Asa Ki Var

(Pagina: 18)


ਫਲੁ ਤੇਵੇਹੋ ਪਾਈਐ ਜੇਵੇਹੀ ਕਾਰ ਕਮਾਈਐ ॥
fal teveho paaeeai jevehee kaar kamaaeeai |

Net als de acties die we ondernemen, zijn de beloningen die we ontvangen dat ook.

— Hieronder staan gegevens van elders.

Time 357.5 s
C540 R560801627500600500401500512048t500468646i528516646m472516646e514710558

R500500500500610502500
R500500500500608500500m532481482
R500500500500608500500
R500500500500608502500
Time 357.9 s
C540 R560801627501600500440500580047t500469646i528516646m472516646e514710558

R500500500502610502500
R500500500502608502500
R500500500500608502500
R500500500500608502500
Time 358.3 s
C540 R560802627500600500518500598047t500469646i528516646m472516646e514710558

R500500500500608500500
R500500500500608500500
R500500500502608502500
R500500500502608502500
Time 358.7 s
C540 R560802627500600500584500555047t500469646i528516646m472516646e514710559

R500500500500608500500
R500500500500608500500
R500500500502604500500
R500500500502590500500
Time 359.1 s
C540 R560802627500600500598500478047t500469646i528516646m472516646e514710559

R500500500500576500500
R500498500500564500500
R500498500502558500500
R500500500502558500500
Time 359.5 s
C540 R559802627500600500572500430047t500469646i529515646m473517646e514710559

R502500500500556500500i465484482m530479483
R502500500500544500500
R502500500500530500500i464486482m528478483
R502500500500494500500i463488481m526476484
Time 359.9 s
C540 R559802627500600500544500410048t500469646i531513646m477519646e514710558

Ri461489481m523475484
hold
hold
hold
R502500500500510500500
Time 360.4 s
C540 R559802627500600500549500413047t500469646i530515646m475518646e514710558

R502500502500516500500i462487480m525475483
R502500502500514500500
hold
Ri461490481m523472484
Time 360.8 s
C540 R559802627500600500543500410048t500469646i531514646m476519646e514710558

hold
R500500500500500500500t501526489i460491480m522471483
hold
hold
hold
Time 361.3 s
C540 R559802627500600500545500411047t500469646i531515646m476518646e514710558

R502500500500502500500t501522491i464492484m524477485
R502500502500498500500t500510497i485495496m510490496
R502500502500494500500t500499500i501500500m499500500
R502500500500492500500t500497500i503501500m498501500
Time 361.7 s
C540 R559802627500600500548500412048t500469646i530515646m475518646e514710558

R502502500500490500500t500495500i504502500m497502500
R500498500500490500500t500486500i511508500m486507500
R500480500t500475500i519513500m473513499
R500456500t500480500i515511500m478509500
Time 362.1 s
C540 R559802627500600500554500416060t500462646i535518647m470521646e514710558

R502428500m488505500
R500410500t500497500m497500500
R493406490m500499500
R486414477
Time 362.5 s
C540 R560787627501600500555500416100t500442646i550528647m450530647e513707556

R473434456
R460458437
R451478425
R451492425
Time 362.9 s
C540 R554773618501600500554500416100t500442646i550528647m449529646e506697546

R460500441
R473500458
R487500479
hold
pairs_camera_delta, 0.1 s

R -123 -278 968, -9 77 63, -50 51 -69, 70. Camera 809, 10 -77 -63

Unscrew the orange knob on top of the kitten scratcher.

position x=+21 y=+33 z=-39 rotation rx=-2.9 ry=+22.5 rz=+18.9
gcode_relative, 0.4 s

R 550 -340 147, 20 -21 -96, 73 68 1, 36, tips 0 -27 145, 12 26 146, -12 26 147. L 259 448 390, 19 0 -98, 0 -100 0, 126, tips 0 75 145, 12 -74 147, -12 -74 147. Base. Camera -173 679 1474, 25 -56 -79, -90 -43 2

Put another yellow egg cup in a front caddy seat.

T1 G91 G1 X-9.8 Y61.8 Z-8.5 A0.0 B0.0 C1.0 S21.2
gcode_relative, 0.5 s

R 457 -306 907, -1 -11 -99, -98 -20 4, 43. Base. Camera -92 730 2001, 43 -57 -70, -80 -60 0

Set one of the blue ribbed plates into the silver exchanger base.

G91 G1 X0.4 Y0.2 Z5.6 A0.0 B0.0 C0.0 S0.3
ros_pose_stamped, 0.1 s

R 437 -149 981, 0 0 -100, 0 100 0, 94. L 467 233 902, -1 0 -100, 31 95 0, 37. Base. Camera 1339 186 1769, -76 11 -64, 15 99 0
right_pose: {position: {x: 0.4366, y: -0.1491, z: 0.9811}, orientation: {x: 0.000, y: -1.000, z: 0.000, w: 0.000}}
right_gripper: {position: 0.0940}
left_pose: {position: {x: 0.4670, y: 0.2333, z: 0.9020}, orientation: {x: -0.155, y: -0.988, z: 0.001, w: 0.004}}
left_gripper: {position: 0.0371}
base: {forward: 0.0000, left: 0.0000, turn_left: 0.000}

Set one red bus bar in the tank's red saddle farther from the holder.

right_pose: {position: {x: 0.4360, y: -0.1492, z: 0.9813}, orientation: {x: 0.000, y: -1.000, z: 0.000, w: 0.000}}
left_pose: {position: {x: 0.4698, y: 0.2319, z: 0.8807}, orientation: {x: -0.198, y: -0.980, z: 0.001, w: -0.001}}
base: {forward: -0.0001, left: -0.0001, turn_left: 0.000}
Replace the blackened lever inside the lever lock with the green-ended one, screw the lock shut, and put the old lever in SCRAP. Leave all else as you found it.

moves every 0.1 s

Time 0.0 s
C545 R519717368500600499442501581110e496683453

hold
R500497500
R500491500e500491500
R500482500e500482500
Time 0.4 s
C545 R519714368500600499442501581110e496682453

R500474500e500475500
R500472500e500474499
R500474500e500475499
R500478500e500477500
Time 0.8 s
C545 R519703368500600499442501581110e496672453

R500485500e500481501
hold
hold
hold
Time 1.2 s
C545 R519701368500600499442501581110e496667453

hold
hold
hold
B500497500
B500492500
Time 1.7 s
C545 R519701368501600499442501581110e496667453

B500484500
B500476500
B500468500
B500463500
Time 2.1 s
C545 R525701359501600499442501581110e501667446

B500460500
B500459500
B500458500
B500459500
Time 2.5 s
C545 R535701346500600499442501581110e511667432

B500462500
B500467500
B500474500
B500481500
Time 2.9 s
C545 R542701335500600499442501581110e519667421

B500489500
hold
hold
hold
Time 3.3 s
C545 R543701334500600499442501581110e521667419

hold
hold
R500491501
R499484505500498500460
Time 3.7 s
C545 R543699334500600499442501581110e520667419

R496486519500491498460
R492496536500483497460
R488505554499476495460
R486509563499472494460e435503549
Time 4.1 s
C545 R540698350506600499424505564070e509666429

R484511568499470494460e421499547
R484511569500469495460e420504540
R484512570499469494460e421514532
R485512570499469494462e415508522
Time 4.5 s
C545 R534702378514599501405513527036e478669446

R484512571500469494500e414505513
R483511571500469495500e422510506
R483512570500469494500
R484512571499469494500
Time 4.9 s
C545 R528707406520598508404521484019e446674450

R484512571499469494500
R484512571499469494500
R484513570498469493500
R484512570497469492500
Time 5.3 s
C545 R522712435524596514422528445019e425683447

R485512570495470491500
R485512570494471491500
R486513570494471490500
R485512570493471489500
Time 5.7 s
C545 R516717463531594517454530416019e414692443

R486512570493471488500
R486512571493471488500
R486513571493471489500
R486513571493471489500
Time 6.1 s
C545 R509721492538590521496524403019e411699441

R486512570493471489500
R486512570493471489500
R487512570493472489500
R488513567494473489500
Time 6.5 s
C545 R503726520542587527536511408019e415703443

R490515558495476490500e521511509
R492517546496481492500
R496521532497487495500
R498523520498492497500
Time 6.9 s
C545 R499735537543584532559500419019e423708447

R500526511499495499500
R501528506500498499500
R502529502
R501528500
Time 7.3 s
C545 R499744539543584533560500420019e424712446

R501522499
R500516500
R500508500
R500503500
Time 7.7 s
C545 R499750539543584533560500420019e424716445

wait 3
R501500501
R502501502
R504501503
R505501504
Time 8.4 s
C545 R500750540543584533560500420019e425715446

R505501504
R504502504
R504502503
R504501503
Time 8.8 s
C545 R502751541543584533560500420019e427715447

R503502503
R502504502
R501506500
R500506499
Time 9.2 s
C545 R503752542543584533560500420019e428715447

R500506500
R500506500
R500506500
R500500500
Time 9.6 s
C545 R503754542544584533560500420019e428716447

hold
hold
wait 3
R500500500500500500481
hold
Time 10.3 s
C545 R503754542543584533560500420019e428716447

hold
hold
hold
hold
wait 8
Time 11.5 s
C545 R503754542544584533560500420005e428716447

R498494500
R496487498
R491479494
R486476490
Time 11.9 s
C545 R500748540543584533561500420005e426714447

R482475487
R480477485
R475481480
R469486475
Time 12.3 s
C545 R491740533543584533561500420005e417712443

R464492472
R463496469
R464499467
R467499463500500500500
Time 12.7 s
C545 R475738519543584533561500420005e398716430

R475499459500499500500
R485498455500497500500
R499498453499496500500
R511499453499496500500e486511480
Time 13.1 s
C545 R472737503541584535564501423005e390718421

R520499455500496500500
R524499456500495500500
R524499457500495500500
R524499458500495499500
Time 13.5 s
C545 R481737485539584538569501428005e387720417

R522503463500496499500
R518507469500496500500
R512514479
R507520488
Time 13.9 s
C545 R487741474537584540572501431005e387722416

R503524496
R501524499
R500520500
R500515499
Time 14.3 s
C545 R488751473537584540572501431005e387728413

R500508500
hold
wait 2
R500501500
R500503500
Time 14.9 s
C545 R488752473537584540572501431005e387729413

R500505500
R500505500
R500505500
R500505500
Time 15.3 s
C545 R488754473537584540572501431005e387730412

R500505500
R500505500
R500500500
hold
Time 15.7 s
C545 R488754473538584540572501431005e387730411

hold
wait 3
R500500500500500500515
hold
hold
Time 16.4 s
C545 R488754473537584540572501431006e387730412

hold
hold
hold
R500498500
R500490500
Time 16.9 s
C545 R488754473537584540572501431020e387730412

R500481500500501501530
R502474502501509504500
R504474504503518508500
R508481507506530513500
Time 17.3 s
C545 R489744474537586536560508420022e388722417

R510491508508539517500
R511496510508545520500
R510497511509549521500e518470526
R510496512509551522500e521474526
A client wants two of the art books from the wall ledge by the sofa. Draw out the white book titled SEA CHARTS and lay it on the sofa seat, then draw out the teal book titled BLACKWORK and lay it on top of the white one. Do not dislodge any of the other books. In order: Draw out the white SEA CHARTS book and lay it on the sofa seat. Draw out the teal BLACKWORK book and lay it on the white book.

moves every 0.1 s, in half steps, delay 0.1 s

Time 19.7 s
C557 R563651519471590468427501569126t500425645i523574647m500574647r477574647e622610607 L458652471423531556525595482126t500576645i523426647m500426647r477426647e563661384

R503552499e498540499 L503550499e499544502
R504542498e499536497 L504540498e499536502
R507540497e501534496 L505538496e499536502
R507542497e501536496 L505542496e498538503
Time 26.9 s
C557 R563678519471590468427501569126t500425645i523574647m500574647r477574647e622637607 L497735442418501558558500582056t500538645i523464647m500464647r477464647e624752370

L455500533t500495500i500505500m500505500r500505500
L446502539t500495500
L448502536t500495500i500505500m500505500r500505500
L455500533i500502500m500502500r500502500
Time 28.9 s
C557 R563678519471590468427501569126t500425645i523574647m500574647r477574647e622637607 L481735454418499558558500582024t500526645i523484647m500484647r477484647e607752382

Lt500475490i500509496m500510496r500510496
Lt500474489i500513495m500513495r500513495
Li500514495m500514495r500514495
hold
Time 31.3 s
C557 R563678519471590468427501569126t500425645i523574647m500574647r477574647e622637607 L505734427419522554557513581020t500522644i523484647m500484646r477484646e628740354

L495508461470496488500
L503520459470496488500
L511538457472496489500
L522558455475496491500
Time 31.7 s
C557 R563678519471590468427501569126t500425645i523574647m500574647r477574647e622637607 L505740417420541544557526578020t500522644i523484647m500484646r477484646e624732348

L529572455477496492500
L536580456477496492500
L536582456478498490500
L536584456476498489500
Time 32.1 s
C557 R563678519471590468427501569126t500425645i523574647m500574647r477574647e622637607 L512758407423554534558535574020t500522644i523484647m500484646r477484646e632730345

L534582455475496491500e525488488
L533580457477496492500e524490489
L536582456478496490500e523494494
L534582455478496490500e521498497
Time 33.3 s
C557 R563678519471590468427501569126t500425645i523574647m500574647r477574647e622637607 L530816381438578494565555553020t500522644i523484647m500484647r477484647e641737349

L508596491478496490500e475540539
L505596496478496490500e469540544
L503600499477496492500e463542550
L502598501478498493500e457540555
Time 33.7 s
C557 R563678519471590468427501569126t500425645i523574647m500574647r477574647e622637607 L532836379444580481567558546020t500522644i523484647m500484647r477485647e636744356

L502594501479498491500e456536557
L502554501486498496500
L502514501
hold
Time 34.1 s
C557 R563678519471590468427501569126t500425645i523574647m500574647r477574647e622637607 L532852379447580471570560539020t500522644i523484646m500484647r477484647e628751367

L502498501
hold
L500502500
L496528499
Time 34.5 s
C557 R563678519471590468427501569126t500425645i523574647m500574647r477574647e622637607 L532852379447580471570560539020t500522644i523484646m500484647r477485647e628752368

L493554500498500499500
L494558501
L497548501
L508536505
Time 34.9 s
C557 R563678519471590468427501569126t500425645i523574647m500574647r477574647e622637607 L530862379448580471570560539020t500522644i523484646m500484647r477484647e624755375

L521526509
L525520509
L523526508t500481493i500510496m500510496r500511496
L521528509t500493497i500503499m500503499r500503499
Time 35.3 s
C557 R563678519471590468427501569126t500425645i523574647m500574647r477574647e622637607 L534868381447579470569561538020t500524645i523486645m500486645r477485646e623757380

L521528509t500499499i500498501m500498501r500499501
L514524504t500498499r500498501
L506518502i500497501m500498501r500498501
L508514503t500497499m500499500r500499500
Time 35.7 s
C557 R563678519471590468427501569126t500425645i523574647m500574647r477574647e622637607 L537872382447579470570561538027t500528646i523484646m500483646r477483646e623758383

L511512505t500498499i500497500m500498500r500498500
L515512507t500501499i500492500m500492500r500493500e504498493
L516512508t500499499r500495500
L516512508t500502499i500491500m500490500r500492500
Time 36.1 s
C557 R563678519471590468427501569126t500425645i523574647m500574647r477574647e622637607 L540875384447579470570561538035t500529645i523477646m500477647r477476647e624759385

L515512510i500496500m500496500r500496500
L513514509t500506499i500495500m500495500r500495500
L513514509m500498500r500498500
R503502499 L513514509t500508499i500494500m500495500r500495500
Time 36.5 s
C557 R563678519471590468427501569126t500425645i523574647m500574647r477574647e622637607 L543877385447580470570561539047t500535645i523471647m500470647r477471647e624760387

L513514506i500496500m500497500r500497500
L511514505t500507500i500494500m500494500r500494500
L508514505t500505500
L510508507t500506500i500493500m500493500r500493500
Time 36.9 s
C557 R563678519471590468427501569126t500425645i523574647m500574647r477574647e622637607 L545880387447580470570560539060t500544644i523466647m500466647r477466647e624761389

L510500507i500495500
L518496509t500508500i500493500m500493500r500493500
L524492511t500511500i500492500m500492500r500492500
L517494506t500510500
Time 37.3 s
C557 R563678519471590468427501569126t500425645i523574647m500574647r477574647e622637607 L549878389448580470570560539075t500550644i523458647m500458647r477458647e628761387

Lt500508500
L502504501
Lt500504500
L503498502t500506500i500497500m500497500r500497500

ਜੇ ਹੋਵੈ ਪੂਰਬਿ ਲਿਖਿਆ ਤਾ ਧੂੜਿ ਤਿਨੑਾ ਦੀ ਪਾਈਐ ॥
je hovai poorab likhiaa taa dhoorr tinaa dee paaeeai |

Als het zo voorbestemd is, verkrijgt men het stof van de voeten van de heiligen.

ਮਤਿ ਥੋੜੀ ਸੇਵ ਗਵਾਈਐ ॥੧੦॥
mat thorree sev gavaaeeai |10|

Maar door kleingeestigheid verspelen we de verdiensten van onbaatzuchtige dienstbaarheid. ||10||

ਹਮ ਕਿਆ ਗੁਣ ਤੇਰੇ ਵਿਥਰਹ ਸੁਆਮੀ ਤੂੰ ਅਪਰ ਅਪਾਰੋ ਰਾਮ ਰਾਜੇ ॥
ham kiaa gun tere vitharah suaamee toon apar apaaro raam raaje |

Welke glorieuze deugden van u kan ik beschrijven, o Heer en Meester? U bent de meest oneindige van de oneindige, o Heer Koning.

ਹਰਿ ਨਾਮੁ ਸਾਲਾਹਹ ਦਿਨੁ ਰਾਤਿ ਏਹਾ ਆਸ ਆਧਾਰੋ ॥
har naam saalaahah din raat ehaa aas aadhaaro |

Ik prijs de Naam van de Heer, dag en nacht; dit alleen is mijn hoop en steun.

ਹਮ ਮੂਰਖ ਕਿਛੂਅ ਨ ਜਾਣਹਾ ਕਿਵ ਪਾਵਹ ਪਾਰੋ ॥
ham moorakh kichhooa na jaanahaa kiv paavah paaro |

Ik ben een dwaas, en ik weet niets. Hoe kan ik uw grenzen vinden?

ਜਨੁ ਨਾਨਕੁ ਹਰਿ ਕਾ ਦਾਸੁ ਹੈ ਹਰਿ ਦਾਸ ਪਨਿਹਾਰੋ ॥੩॥
jan naanak har kaa daas hai har daas panihaaro |3|

Dienaar Nanak is de slaaf van de Heer, de waterdrager van de slaven van de Heer. ||3||

ਸਲੋਕੁ ਮਃ ੧ ॥
salok mahalaa 1 |

Salok, Eerste Mehl:

ਸਚਿ ਕਾਲੁ ਕੂੜੁ ਵਰਤਿਆ ਕਲਿ ਕਾਲਖ ਬੇਤਾਲ ॥
sach kaal koorr varatiaa kal kaalakh betaal |

Er is een honger naar waarheid; onwaarheid overheerst, en de duisternis van het donkere tijdperk van Kali Yuga heeft mensen in demonen veranderd.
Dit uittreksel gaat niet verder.